Renters are a long way from reaching the 26% needed to block it, according to the British business premises association, the British Property Federation (BPF), which accuses the shoe brand of abusing this legal mechanism.
“The owners are the only creditors that will be affected by the CVA of Clarks, since they represent a small percentage of the vote and cannot influence the result,” lamented in an email Melanie Leech, chief executive of the BPF.
Criticisms also come from the labor sector.
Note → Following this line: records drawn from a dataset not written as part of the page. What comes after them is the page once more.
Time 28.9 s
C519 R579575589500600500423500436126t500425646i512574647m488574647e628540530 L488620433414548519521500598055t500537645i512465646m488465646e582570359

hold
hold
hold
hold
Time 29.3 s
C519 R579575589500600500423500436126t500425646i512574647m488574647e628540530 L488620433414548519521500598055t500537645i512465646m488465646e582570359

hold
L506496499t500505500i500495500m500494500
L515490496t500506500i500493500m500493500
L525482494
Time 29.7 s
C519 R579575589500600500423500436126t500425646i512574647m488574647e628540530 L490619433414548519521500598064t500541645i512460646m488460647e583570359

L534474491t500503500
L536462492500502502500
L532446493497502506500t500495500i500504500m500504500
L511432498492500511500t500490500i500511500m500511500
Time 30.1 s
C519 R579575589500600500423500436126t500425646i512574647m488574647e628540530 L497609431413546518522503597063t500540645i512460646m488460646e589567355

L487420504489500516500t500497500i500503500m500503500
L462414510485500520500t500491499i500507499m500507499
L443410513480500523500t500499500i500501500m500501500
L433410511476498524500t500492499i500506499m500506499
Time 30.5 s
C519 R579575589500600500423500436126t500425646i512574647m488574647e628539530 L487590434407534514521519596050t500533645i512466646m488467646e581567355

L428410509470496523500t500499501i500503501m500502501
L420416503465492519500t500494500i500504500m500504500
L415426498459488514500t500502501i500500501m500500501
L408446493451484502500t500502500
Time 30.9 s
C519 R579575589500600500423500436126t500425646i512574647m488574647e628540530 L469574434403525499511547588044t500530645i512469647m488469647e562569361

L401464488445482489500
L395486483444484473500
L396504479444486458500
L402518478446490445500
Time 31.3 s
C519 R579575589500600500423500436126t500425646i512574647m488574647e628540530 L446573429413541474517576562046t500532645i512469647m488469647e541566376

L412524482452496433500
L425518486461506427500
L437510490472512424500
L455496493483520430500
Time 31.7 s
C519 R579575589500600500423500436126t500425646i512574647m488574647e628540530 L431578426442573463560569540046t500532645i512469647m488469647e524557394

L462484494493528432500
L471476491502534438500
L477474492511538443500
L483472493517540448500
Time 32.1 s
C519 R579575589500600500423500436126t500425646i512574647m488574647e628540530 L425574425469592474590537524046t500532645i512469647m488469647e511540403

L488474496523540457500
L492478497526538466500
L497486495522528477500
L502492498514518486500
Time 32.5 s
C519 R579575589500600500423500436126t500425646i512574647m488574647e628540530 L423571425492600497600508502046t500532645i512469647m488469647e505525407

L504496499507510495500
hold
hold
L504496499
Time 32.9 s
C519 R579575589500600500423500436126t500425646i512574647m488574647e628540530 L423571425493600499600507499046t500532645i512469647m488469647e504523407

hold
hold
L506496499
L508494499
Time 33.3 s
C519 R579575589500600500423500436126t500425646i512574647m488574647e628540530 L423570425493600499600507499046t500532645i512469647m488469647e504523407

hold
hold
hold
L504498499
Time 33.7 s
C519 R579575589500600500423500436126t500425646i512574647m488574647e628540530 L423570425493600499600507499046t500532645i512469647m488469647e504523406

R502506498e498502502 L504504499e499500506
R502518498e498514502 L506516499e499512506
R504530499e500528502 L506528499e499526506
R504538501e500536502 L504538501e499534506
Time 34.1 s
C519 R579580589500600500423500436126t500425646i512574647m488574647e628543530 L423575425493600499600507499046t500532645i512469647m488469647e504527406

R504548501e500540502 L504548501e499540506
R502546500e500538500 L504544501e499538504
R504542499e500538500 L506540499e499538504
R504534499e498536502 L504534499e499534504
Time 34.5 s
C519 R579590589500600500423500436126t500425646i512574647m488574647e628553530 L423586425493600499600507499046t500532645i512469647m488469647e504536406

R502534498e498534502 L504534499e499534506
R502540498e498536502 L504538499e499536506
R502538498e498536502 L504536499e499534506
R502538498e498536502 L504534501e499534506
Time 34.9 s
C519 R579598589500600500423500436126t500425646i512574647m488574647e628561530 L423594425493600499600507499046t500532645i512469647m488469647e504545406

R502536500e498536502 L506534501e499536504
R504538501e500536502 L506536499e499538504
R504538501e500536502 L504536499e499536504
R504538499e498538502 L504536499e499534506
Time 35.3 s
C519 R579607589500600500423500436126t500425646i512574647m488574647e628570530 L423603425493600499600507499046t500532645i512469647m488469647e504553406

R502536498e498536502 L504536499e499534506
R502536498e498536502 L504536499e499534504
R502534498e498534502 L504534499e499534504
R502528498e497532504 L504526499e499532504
Gareth Lowe, regional head of the Unite union, lamented in the publication This is Money that the Clarks received “lavish dividends” of 13.4 million pounds during two years in which the company added losses of 114.2 million. “This calls into question the corporate priorities of the Clarks,” he said.
The firm is confident that the entry of LionRock Capital will serve to “revitalize” the brand and “position it for future sustainable growth in the long term,” it said in a press release.
The Hong Kong fund has stakes in Didi, known as the “Chinese Uber,” Inter Milan and Hailo, another taxi app. According to LionRock Capital founder Daniel Tseung, the investment “will not only strengthen Clarks’ position as one of the world’s most recognized brands, but will also allow expansion into key emerging markets.”
The Clarks, who together with the other shareholders will vote in December for LionRock Capital to be the majority shareholder, will continue to have a stake in the business, although the percentage has not yet been made public.
Currently, the company that created the Wallabees boots and moccasins has 10,000 employees in more than 100 markets, including Spain, where there are 34 stores that, according to the company, will not be affected by the operation.